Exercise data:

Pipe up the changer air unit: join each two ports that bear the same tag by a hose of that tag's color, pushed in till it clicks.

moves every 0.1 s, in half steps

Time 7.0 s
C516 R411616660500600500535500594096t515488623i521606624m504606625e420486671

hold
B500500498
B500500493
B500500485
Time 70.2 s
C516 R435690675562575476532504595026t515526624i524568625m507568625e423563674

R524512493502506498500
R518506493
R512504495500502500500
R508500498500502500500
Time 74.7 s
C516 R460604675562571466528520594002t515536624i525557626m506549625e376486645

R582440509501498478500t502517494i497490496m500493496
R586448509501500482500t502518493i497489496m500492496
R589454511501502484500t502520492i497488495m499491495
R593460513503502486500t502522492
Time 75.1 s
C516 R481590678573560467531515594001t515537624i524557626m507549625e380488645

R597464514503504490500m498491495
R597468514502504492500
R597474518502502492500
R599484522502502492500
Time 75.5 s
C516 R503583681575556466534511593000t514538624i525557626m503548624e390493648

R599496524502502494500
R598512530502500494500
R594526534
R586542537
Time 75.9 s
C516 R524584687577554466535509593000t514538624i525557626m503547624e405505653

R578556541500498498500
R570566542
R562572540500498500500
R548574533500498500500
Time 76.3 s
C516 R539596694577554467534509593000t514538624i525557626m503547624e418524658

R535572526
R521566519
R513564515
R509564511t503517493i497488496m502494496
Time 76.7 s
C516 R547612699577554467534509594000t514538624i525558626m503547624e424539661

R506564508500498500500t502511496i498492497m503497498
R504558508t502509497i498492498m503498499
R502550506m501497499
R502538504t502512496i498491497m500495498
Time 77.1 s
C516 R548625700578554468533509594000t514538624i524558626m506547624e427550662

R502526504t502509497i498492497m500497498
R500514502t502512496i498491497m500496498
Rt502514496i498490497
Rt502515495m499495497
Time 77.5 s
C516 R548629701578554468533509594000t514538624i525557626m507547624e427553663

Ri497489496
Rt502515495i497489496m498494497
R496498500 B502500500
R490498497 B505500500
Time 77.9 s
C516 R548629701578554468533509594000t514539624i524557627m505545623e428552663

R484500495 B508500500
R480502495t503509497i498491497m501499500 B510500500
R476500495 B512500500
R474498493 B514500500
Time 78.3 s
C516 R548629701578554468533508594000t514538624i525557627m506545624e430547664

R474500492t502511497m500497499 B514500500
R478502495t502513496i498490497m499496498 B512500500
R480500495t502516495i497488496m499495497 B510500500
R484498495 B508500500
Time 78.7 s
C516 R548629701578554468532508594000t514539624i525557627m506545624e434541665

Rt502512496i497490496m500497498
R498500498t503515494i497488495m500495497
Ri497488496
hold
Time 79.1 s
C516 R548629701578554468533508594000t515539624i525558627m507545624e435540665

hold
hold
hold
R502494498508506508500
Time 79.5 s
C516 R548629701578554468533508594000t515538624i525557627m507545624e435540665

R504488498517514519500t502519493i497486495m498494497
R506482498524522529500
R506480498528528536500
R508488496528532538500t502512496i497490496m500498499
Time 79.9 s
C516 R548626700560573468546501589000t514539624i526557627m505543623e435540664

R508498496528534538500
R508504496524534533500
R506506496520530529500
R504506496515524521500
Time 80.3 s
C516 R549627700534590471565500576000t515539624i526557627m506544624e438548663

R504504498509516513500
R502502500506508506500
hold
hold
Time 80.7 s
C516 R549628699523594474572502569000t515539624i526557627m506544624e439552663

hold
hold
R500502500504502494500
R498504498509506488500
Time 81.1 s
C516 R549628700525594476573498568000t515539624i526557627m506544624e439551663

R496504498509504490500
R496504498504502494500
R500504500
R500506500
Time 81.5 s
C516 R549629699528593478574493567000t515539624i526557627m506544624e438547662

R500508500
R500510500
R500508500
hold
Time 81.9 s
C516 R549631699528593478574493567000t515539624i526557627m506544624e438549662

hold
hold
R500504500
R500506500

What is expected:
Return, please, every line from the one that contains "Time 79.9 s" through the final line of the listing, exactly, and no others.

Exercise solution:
Time 79.9 s
C516 R548626700560573468546501589000t514539624i526557627m505543623e435540664

R508498496528534538500
R508504496524534533500
R506506496520530529500
R504506496515524521500
Time 80.3 s
C516 R549627700534590471565500576000t515539624i526557627m506544624e438548663

R504504498509516513500
R502502500506508506500
hold
hold
Time 80.7 s
C516 R549628699523594474572502569000t515539624i526557627m506544624e439552663

hold
hold
R500502500504502494500
R498504498509506488500
Time 81.1 s
C516 R549628700525594476573498568000t515539624i526557627m506544624e439551663

R496504498509504490500
R496504498504502494500
R500504500
R500506500
Time 81.5 s
C516 R549629699528593478574493567000t515539624i526557627m506544624e438547662

R500508500
R500510500
R500508500
hold
Time 81.9 s
C516 R549631699528593478574493567000t515539624i526557627m506544624e438549662

hold
hold
R500504500
R500506500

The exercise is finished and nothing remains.